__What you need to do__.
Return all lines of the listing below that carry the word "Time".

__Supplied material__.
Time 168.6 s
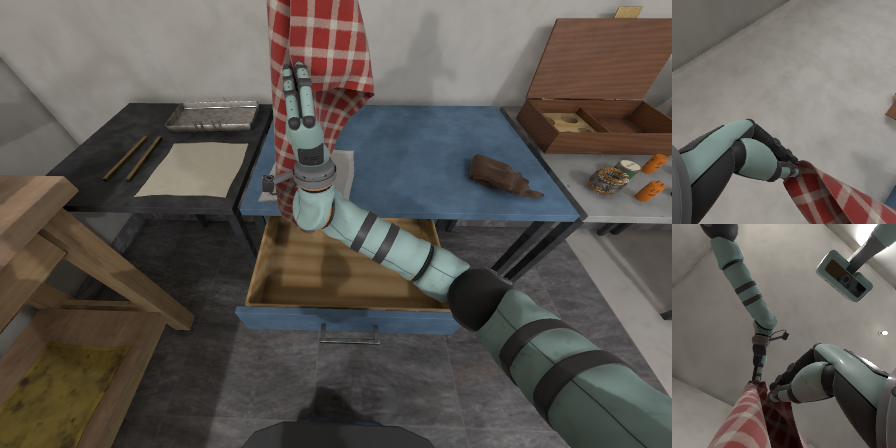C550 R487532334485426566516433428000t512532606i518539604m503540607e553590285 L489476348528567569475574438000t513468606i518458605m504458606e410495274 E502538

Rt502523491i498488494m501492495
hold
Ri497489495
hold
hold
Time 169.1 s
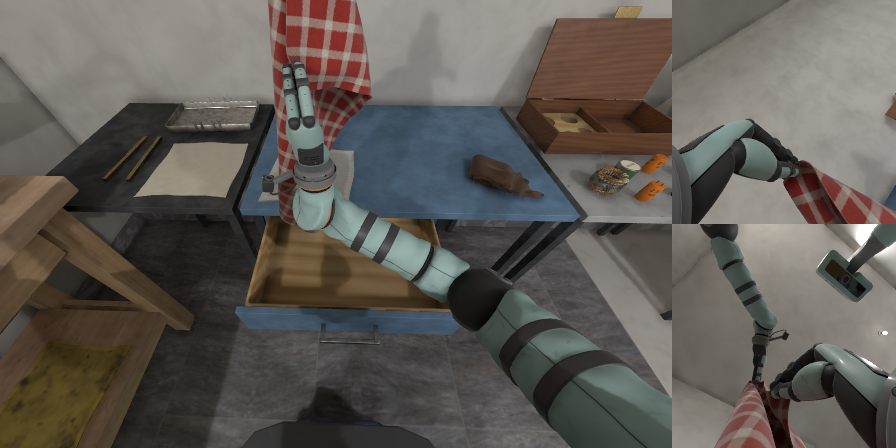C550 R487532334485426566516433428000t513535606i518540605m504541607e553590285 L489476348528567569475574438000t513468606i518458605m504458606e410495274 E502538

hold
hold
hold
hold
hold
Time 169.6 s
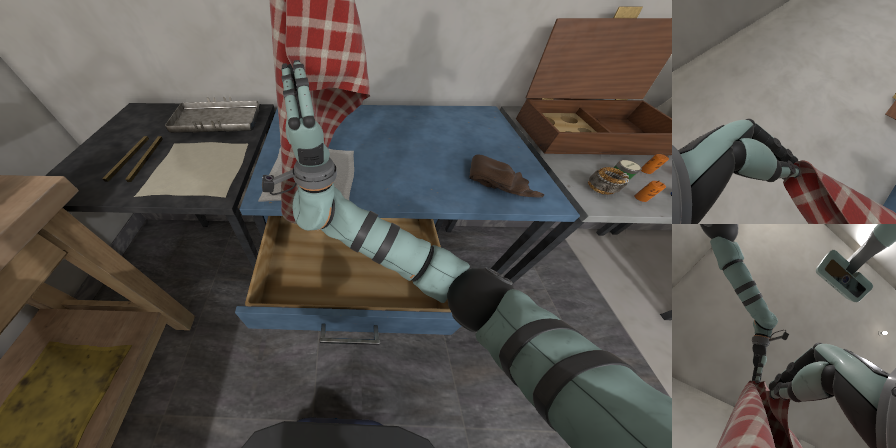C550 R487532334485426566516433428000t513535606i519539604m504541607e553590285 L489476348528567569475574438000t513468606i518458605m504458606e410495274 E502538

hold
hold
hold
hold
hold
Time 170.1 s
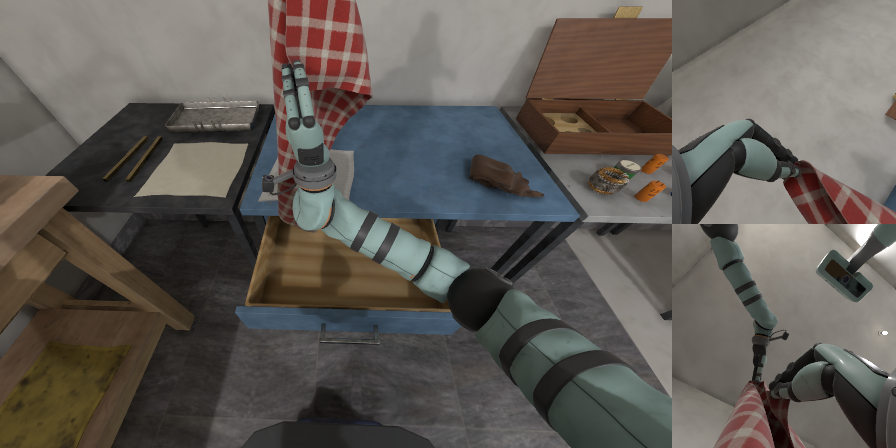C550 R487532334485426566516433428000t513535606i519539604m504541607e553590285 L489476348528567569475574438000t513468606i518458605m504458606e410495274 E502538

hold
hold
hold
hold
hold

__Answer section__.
Time 168.6 s
Time 169.1 s
Time 169.6 s
Time 170.1 s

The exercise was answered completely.